Same facts, but this time your total expenses are $54,500. Because your start-up expenses exceed$50,000, your 2017 deduction equals $500 ($5,000 – $4,500) plus that portion of the remaining $54,000 allocable to May–December, or $2,400 ($54,000/180 x 8).
Wait—If It’s a Corporation, It Gets Even Better
If you decide to form your new business as a corporation, the tax code allows you to elect to amortize even more expenses in the form of “organizational costs.”
The same principles apply as with start-up costs: current deduction of up to $5,000, reduced (but not below zero) by organizational expenditures that exceed $50,000, and
the remainder of such organizational expenditures deducted evenly over the 180-month period beginning with the month in which the corporation begins business.
Qualifying organizational costs are generally those paid to create the corporation. To qualify, the cost must be
- for the creation of the corporation;
- chargeable to a capital account;
- amortized over the fixed life of the corporation, if any; and
- incurred before the end of the first year of business.

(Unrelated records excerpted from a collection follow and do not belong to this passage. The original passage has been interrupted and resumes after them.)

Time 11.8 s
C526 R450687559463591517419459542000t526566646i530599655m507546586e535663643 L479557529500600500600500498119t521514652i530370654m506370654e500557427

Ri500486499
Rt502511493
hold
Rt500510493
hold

Common examples include the following:
- Legal and accounting services
- State incorporation fees
- Temporary director expenses
- Costs of organizational meetings
Finally, you can also amortize organizational costs in the same manner, and to the same degree, if you form your new business as a partnership.
The requirements are similar, with the cost qualifying only if it is
- for the creation of the partnership;
- chargeable to a capital account;
- amortizable over any fixed life of the partnership; and
- incurred by the due date of the partnership’s first tax return.
What Does All This Mean for Me?
If your attempt to go into business is successful and you end up opening your doors, you’re in good shape. You’ll be able to take advantage of the benefits discussed above. As always, it’s a good idea to keep detailed and accurate records to substantiate your start-up and organizational costs in case the IRS decides to challenge you.
Problems can arise with writing off your start-up expenses if your start-up does reach the stage of an active business. You saw what happened to the pilot. And there’s no clear explanation of what constitutes an active business. You win active business status based on facts and circumstance.
You obviously reach active business status when you operate as a going concern, with attributes such as performing your professional activities (e.g., a dentist seeing patients or a salesperson making sales calls), having your office space and equipment in place, and whatever else makes the business go.
If the business fails after you start, you write off any unamortized start-up costs at that time.
With the corporate structure, you likely can qualify for an ordinary loss deduction on your small-business stock.
The moment you start thinking about starting your own business, you begin to accrue tax benefits know as start-up expenses. Make sure you document those start-up expenses, which are, by definition,
- expenses that would be deductible if the business existed, and
- expenses that you paid before the business started.
And then, don’t be like our pilot who failed to start the business. You need to start and make the business an active business for the start-up expenses to produce benefits. Your business can fail after it starts, and then you can realize the unamortized deductions, but you have to start first.